On living with Aussie legends...  

I grew up around cricketers. My father played for Greenmount in the Bolton League and they had some fantastic professionals – like the Australians Mark Taylor and Matthew Hayden – who stayed at our house. I learned a lot about professionalism through mixing with cricketers.

On who was the better brother...

Gary and I probably had more rivalry at cricket than football. We had to get each other out in order to have a bat. Everyone wants to bat – nobody wants to bowl! I was an opening bat, I wanted dot balls and to keep the ball on the deck. My brother called me Geoff Boycott – he was more Ian Botham.

On being bounced by Ottis Gibson...

I faced Ottis Gibson in my early teens when Greenmount 1st XI were a man short against Farnworth. Ottis was their overseas pro and he saw that I was tiny and came in off two paces. But two or three overs later he was coming off his full run, bouncing me, but he still couldn’t get me out. Afterwards, he came up to me and said well done.

Neville once played against current England bowling coach Ottis Gibson

On playing with Freddie...

Playing for Lancashire schoolboys from the age of 11 to 15 were the best days of my life. I played with and against the likes of Mark Chilton, Freddie, Paul Collingwood, Vikram Solanki and Marcus Trescothick. they were just fantastic memories. It’s not like football where you meet up, play for 90 minutes and then go home. We did everything together: several hours playing then socialising with families afterwards.

On choosing between cricket and football...

When I was 14 or 15, I’d have preferred to play cricket for England. But then I played football for England Schoolboys in front of 80,000 people at Wembley, compared to 150 to 200 watching my England schools cricket debut at Cirencester. Football had a wow factor.

The choice was made when I was 15 and I still feel sad that it had to be made so early. I’d just been called up for Lancashire 2nd XI, but my headmaster told my parents that I was missing too much schoolwork and that I had to make a decision between the two sports.

On cricket fans at Manchester United...

There were quite a few cricket fans at United.
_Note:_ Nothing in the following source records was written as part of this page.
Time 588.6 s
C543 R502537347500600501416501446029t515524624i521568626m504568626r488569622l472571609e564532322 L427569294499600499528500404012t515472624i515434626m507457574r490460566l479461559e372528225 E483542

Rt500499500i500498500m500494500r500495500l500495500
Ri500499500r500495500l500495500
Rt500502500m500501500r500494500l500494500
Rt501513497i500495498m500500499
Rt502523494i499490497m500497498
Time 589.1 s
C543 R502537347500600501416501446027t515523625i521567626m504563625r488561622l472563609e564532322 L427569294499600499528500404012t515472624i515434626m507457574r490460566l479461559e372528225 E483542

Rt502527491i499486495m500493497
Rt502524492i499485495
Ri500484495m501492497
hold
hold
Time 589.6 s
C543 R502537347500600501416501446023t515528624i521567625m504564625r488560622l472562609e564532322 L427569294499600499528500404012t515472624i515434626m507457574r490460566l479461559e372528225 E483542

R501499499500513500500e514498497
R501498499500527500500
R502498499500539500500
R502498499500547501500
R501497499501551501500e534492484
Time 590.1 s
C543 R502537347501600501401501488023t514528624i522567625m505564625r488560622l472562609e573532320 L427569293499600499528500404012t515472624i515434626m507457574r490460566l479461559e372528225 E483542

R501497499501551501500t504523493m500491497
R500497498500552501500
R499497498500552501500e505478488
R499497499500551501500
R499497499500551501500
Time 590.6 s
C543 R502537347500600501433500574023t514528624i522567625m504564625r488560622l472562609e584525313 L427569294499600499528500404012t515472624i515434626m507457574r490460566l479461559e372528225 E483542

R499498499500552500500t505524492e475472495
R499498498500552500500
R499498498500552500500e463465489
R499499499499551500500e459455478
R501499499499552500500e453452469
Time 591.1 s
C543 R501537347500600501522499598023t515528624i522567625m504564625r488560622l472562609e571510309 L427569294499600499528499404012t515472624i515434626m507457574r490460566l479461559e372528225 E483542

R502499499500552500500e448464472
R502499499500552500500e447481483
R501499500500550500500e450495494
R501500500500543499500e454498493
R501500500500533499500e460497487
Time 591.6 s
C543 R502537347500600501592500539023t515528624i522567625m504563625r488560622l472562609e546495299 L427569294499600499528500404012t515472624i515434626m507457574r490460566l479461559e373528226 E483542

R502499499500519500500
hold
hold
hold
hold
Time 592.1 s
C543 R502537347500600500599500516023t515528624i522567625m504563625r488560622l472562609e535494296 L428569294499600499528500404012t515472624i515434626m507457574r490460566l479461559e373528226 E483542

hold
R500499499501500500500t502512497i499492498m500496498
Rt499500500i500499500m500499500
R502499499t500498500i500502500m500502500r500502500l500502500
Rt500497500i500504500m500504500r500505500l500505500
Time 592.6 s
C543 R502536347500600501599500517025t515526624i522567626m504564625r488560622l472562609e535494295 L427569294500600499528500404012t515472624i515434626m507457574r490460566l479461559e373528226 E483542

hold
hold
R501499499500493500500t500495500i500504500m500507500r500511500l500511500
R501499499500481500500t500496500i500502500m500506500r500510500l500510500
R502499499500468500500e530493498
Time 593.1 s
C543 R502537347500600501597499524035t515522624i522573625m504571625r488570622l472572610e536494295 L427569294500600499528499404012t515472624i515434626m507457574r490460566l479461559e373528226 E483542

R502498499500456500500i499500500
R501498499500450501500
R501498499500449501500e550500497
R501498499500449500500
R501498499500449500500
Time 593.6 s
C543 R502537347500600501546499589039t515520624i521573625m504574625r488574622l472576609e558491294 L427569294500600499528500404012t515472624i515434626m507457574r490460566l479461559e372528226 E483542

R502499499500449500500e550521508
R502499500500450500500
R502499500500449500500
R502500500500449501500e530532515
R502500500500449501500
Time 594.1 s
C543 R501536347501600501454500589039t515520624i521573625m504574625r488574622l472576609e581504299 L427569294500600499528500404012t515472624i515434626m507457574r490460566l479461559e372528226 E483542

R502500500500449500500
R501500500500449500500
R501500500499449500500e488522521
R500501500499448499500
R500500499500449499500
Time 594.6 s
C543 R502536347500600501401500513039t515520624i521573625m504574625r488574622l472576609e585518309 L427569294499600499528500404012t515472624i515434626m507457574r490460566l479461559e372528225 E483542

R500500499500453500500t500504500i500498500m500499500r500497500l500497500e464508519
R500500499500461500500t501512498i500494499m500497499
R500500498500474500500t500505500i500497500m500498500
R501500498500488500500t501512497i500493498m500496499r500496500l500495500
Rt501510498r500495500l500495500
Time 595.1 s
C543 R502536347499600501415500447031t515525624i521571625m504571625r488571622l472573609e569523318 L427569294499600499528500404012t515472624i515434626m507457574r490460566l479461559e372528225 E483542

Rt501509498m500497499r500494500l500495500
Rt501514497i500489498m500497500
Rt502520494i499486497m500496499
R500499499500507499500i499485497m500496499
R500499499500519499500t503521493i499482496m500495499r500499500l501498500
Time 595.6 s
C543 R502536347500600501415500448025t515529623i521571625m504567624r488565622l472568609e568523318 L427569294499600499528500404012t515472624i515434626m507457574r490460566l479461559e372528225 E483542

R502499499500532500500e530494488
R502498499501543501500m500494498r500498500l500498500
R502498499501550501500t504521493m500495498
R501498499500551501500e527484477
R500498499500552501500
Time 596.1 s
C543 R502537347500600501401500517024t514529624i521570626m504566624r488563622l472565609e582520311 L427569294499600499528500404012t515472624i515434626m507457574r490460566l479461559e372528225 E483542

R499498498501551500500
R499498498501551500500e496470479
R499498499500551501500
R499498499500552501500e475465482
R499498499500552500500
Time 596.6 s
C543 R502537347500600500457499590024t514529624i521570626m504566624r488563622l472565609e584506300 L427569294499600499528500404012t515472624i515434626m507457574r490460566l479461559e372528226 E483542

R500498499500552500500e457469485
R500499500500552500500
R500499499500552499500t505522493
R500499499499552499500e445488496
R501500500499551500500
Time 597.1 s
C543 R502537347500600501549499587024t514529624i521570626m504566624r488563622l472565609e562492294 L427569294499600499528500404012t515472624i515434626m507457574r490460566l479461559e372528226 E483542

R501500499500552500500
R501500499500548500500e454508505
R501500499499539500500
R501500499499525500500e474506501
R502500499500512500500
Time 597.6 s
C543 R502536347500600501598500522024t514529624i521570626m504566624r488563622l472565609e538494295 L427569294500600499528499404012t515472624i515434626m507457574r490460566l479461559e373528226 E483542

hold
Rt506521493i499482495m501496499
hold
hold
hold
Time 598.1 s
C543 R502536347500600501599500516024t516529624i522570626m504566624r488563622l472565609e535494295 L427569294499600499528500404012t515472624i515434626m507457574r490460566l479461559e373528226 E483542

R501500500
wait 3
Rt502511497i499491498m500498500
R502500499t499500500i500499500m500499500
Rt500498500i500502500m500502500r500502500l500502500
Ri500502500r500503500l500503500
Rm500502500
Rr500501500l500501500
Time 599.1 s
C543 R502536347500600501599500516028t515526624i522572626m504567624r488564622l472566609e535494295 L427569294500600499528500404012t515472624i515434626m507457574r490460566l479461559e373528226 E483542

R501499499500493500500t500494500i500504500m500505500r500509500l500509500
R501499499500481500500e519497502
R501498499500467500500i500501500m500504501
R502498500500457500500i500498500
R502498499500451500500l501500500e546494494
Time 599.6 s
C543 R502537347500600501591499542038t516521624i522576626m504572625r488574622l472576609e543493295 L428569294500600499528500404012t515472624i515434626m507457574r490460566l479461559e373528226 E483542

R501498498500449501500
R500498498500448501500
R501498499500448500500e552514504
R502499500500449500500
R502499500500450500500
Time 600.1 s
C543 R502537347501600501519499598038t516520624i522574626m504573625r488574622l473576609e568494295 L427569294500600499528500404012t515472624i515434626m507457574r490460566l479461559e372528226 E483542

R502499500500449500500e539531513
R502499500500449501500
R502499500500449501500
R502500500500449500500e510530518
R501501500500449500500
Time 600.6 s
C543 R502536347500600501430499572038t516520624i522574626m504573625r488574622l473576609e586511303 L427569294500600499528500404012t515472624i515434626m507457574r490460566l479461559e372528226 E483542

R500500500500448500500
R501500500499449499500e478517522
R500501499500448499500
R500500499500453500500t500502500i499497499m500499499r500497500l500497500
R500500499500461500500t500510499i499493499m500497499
Steve Bruce was a big fan and Scholesy is brilliant – he loves it. In the treble year in 1999 we had an indoor cricket match because the weather was so bad outside. Imagine – Ole Gunnar Solskjaer and Jaap Stam playing cricket, holding the bat like it was baseball. It was unbelievable. Nicky Butt’s coming in trying to bounce me and my brother. It was fantastic.

On his love for cricket...

I became an ambassador for the Lancashire Foundation in 2012, and I faced Murali and Saj Mahmood. I had half an hour in the nets and I said to my wife: “I want to be a cricketer now.” I didn’t want to take the pads off – I was back in the zone.